A quick look at a large selection of unprocessed foods that are available to eat indicates that they are almost all Carbohydrates “Sugars” based foods. Fruits except for some rare exceptions provide only sugar energy and vegetables likewise whether they be fresh or dried beans. This is perhaps in line with the scientific fact that our bodies process Carbohydrates first and fastest for energy. It is also interesting to note that nature provides foods in a single energy source form. It is either maximum Carbohydrates and minimal Fat or the other way around but not both in the same food.

These elements seem to indicate that our bodies are naturally inclined to favor a Carbohydrates based diet. It also indicates that it is simple to follow such a diet due to the abundance of options. Furthermore Carbohydrates are grouped into monosaccharides, disaccharides, oligosaccharides, and polysaccharides. These are molecules of different complexity making for “fast” and “slow” sugars based on the speed at which they are converted into energy by our bodies.

This makes it possible to design optimized daily meal plans to include “fast” and “slow” sugars based on the time of day or energy demands. For example, more fast energy sources might be useful prior to a workout whereas slow energy sources might be beneficial before a nights rest to provide the body with energy until the morning.

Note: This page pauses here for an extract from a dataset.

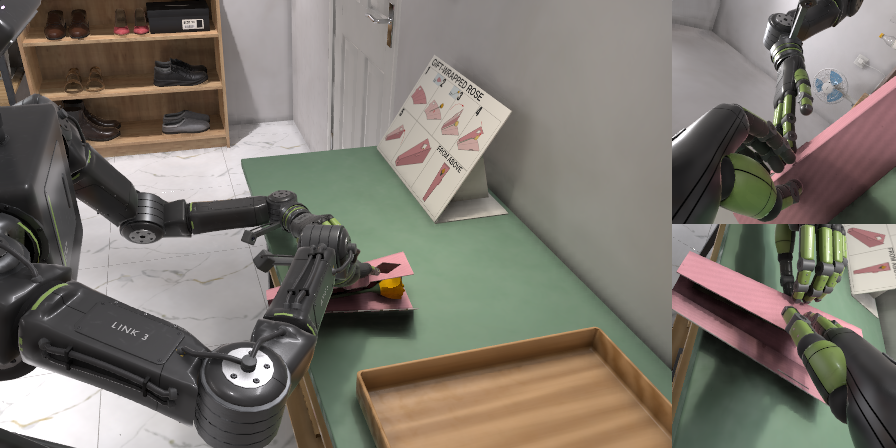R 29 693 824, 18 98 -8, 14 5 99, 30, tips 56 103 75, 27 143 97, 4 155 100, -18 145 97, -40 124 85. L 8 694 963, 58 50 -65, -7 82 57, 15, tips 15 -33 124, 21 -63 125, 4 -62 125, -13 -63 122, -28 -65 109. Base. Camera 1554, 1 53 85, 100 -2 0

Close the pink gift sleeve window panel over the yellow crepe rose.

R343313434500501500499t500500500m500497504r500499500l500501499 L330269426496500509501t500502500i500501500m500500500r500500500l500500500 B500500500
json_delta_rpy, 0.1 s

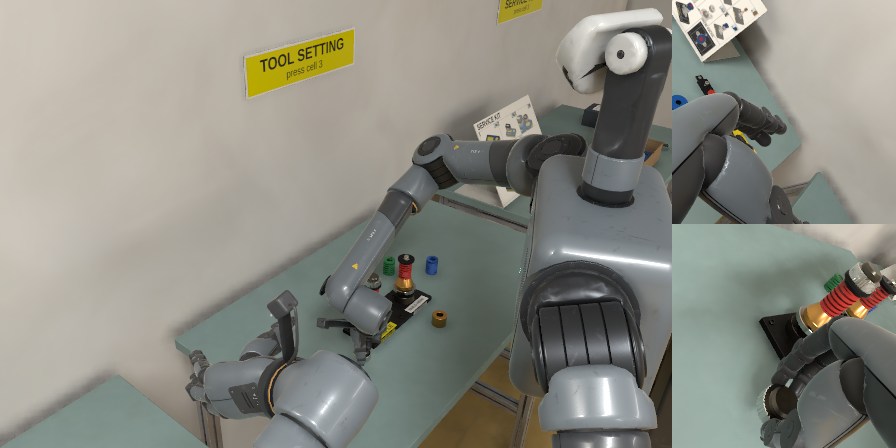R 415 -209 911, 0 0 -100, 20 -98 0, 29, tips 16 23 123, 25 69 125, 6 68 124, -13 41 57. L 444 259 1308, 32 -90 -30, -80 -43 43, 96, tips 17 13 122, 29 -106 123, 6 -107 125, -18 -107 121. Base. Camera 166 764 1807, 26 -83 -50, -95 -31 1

This type of a diet satisfies hunger which is essentially driven by the need for energy in a punctual and efficient manner. This can help reduce overeating in a natural way. A healthy diet is one that accompanies our metabolic rate and provides enough energy to avoid going into “starvation” mode and metabolic slowdown which in turn will increase fat storage.

Additional benefits attributed to an ultra-low-fat diet are improved heart-health and reduced risks of cardiovascular diseases, improved diabetes management, as a treatment for obesity and an improvement for people suffering from multiple sclerosis.